The given table shows all the important values to compute the standard error of the estimate

The value of the standard error of the estimate is computed, as shown below.

\(\begin{array}{c}{s_e} = \sqrt {\frac{{\sum {{{\left( {y - \hat y} \right)}^2}} }}{{n - 2}}} \\ = \sqrt {\frac{{2053.167806}}{{24 - 2}}} \\ = 9.6605284\end{array}\).

Thus, \({s_e} = 9.6605284\).

The value of\(\bar x\)is computed as follows.

\(\begin{array}{c}\bar x = \frac{{68 + 68 + .... + 90}}{{24}}\\ = 85.25\end{array}\).

The value of the term\({\left( {\sum x } \right)^2}\)is computed as shown below.

\(\begin{array}{c}{\left( {\sum x } \right)^2} = {\left( {68 + 68 + ..... + 90} \right)^2}\\ = 4186116\end{array}\).

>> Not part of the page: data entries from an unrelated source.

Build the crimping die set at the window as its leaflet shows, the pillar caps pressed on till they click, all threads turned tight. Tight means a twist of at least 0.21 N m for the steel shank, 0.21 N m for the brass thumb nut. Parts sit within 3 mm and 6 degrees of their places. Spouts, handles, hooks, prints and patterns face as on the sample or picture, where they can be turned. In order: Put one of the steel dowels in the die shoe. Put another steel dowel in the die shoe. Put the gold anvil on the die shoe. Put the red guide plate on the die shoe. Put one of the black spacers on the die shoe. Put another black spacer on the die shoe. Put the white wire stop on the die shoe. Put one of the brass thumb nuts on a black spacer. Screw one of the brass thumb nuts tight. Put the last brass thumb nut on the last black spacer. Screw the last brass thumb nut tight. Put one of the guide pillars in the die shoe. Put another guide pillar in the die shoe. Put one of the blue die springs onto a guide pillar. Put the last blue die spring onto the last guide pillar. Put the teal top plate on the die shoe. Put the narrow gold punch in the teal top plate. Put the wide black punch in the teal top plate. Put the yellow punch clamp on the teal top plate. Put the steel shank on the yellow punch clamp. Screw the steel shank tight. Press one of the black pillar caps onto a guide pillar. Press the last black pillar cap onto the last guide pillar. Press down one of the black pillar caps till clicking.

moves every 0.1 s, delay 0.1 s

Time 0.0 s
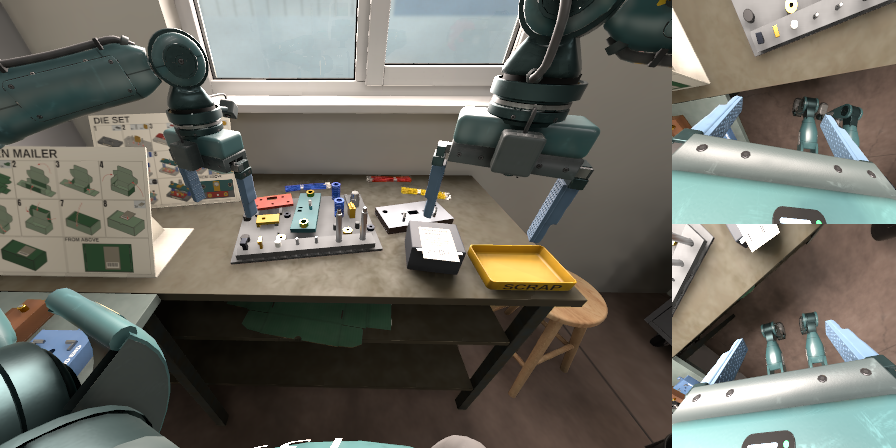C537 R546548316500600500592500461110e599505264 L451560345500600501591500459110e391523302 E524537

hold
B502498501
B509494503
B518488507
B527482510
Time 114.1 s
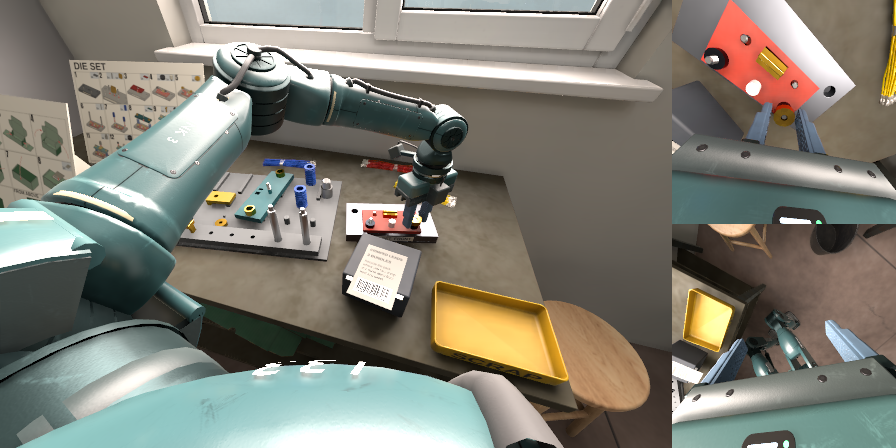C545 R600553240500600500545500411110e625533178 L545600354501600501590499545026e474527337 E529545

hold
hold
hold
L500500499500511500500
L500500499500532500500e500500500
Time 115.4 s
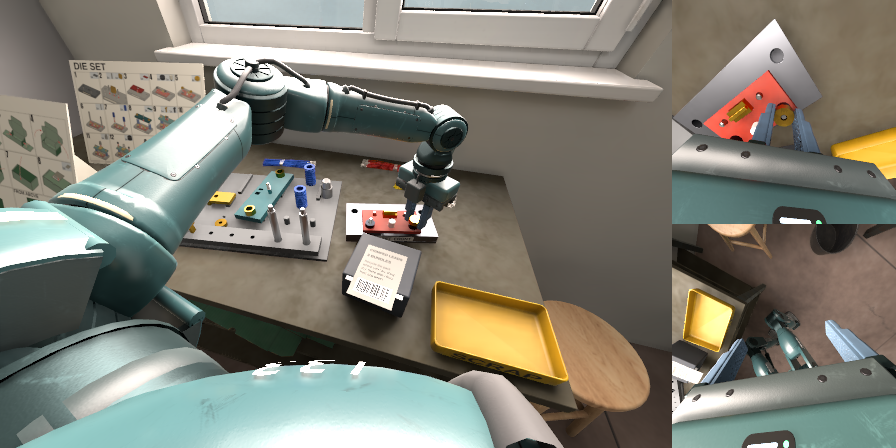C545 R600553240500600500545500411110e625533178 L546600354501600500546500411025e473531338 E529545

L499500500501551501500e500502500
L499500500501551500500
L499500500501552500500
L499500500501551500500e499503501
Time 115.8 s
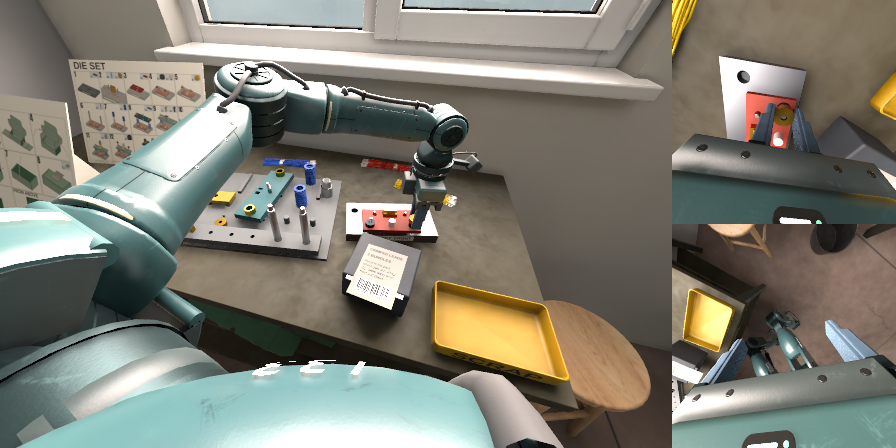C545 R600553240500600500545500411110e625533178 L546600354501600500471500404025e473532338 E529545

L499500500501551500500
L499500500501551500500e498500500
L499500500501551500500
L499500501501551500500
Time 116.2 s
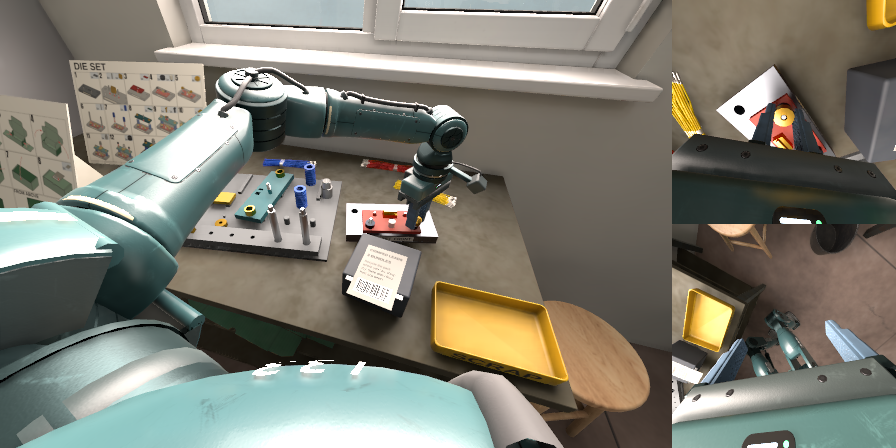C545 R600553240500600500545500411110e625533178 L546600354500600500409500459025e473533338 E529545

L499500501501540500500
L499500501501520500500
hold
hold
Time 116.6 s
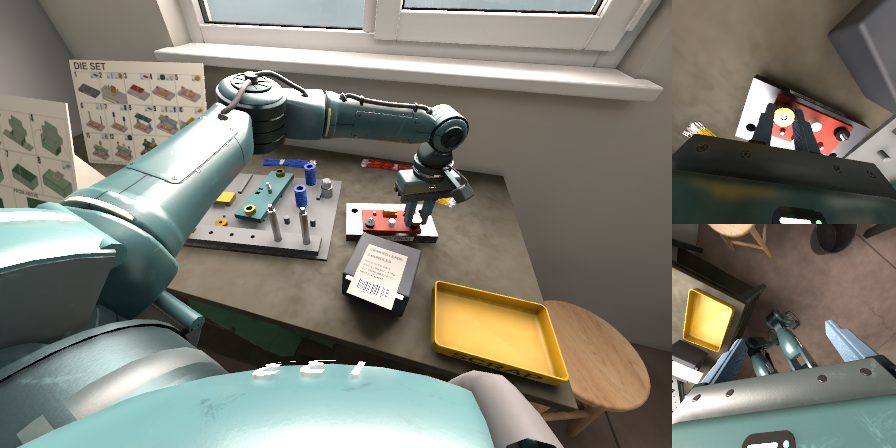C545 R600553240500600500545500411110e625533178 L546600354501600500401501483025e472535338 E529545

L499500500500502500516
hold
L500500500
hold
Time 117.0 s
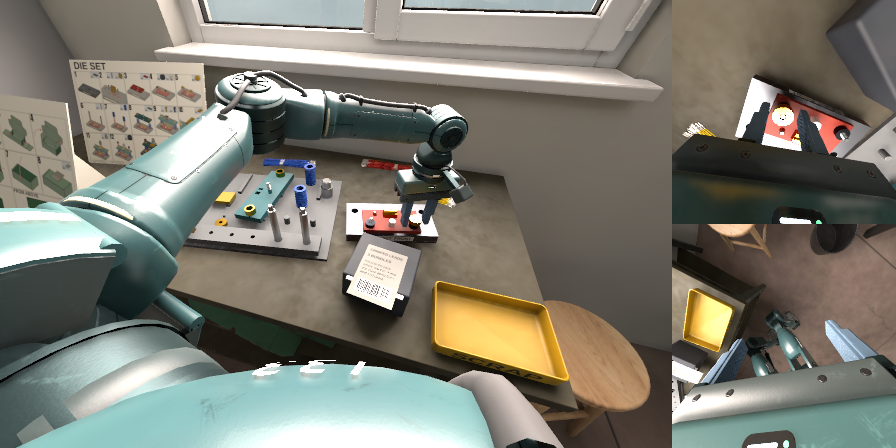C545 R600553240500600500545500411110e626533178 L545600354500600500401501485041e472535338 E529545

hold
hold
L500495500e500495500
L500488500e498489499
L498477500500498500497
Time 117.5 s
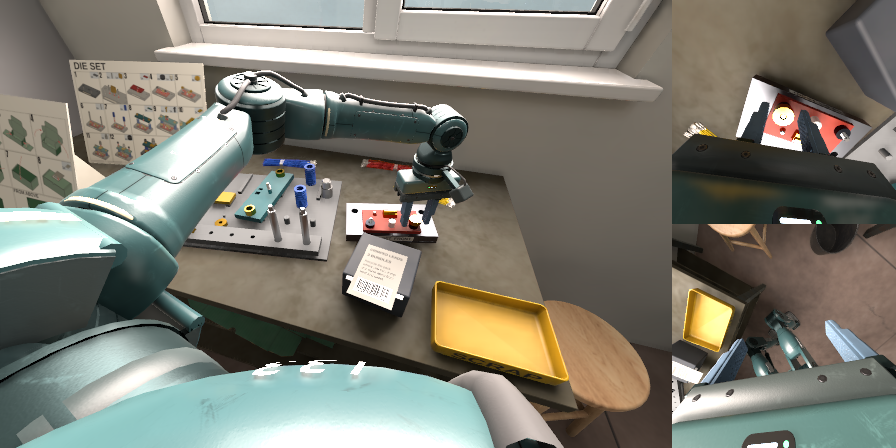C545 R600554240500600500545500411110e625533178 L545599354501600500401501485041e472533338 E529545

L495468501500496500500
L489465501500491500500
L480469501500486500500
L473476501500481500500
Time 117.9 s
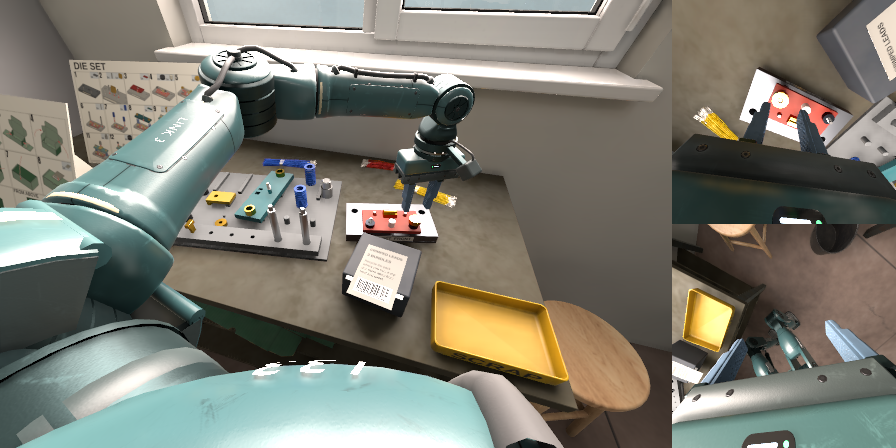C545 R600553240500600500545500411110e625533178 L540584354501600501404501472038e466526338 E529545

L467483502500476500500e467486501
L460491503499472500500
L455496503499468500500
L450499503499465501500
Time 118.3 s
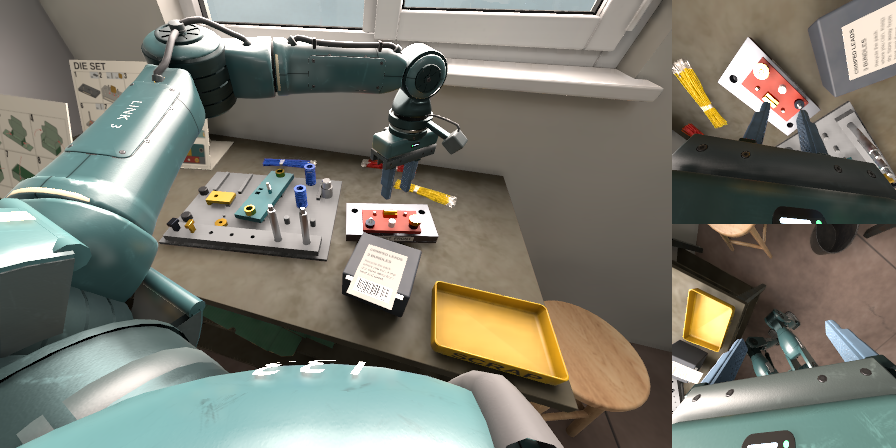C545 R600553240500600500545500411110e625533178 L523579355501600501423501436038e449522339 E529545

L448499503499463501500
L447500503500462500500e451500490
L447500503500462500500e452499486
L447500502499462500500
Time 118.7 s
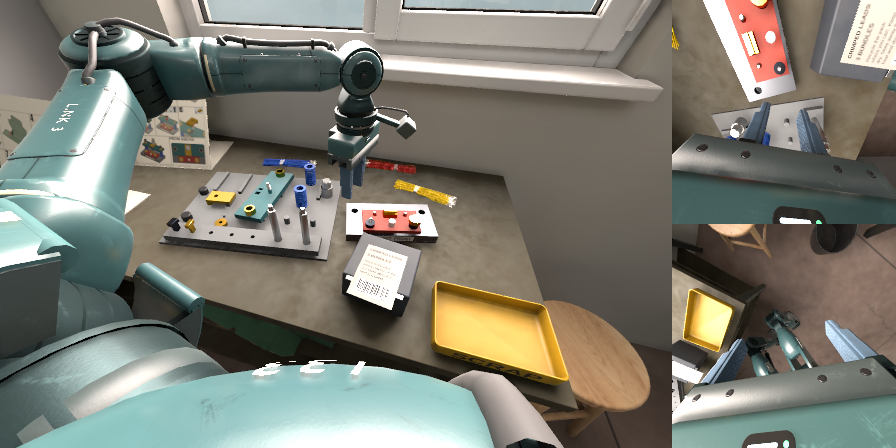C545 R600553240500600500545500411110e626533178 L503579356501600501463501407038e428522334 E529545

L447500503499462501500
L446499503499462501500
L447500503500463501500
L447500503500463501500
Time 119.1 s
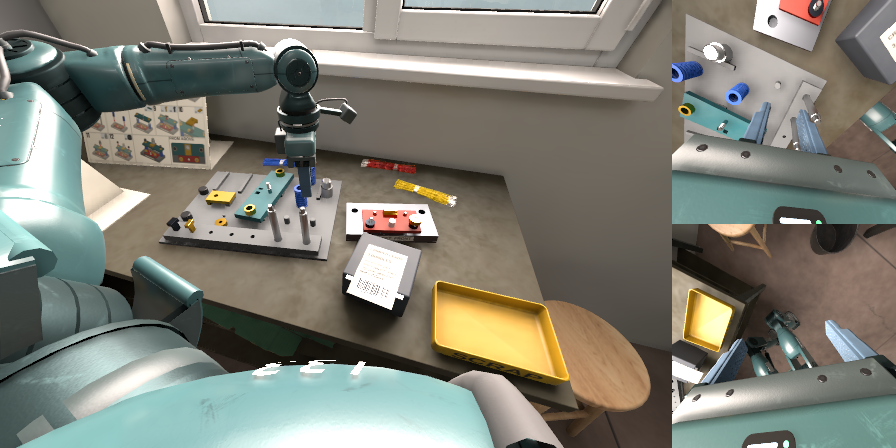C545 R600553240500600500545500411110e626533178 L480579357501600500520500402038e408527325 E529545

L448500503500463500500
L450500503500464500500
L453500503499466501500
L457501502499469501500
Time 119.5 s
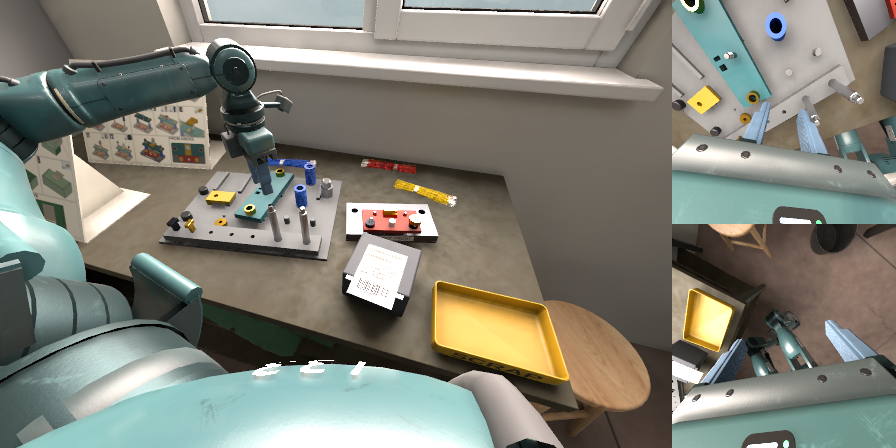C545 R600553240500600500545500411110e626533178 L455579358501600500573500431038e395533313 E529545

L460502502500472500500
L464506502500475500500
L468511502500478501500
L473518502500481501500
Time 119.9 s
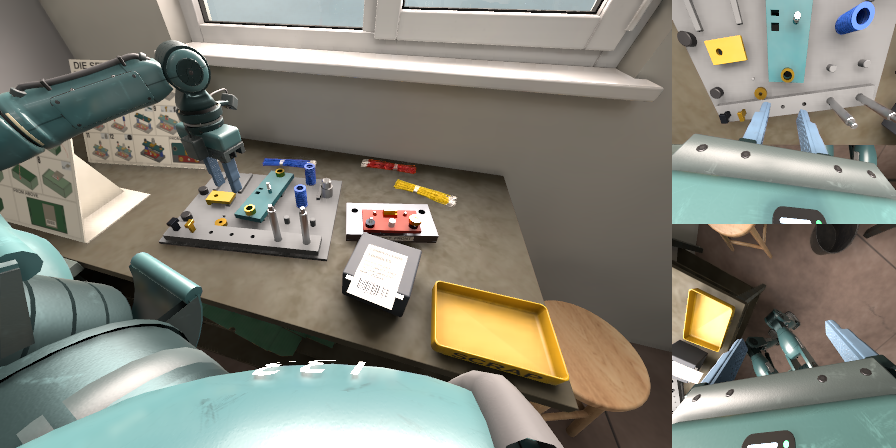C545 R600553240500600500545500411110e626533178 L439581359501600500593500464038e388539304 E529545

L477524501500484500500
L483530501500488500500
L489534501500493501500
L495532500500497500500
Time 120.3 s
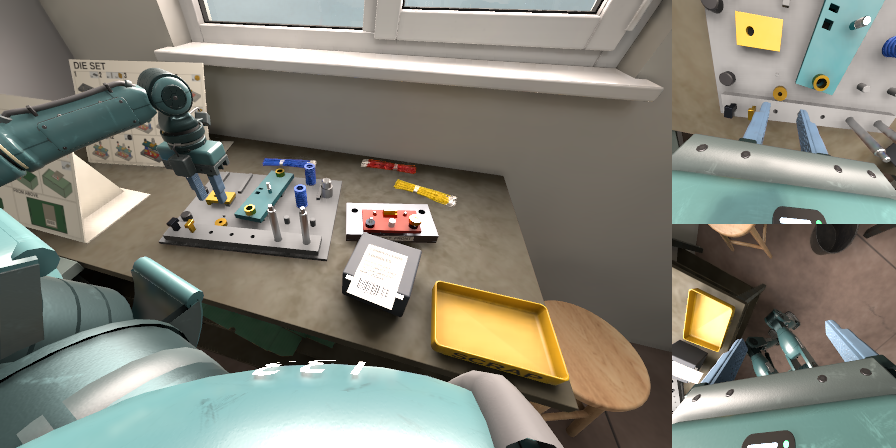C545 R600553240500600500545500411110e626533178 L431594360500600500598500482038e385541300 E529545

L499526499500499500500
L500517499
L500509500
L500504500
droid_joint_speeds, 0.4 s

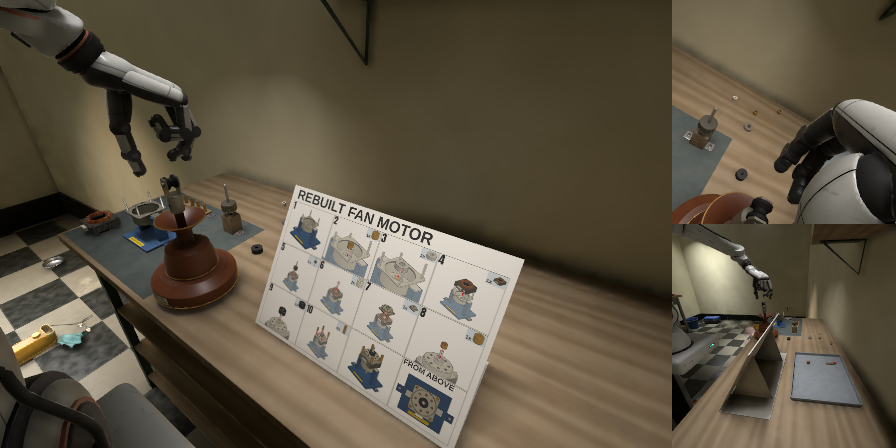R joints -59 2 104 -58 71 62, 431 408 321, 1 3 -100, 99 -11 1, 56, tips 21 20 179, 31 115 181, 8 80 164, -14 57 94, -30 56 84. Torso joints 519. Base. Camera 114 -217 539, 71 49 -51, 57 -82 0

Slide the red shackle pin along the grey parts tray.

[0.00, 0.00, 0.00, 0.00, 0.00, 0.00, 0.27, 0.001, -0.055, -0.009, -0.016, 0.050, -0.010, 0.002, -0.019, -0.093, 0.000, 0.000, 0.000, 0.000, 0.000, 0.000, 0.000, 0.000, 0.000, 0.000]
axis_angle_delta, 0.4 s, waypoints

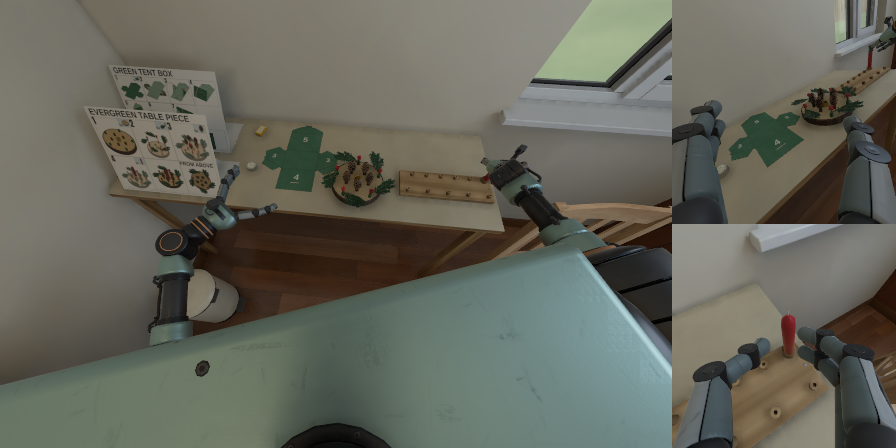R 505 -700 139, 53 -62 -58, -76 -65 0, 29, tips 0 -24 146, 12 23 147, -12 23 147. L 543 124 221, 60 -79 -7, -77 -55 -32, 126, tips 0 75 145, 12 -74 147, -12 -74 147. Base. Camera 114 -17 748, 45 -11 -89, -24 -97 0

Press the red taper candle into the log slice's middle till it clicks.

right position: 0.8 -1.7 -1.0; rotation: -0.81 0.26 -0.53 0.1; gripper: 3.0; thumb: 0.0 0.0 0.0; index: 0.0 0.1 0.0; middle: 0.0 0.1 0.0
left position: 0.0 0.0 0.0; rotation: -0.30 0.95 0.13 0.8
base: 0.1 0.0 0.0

The value of the term\(\left( {\sum {{x^2}} } \right)\)is computed, as shown below.

\(\begin{array}{c}\left( {\sum {{x^2}} } \right) = {68^2} + {68^2} + ...... + {90^2}\\ = 177128\end{array}\)

Substitute the values obtained above to calculate the value of the margin of error (E), as shown below.

\(\begin{array}{c}E = {t_{\frac{\alpha }{2}}}{s_e}\sqrt {1 + \frac{1}{n} + \frac{{n{{\left( {{x_0} - \bar x} \right)}^2}}}{{n\left( {\sum {{x^2}} } \right) - {{\left( {\sum x } \right)}^2}}}} \\ = \left( {2.8188} \right)\left( {9.6605284} \right)\sqrt {1 + \frac{1}{{24}} + \frac{{24{{\left( {85 - 85.25} \right)}^2}}}{{24\left( {177128} \right) - \left( {4186116} \right)}}} \\ = 27.79293058\end{array}\)

Thus, the prediction interval becomes

\(\begin{array}{c}P.I. = \left( {\hat y - E,\hat y + E} \right)\\ = \left( {70.481772 - 27.79293058,70.481772 + 27.79293058} \right)\\ = \left( {42.7,98.3} \right)\end{array}\).

Therefore, the 99% prediction interval for the number of manatee deaths when the number of registered boats is equal to 850,000 is (42.7 manatees,98.3 manatees).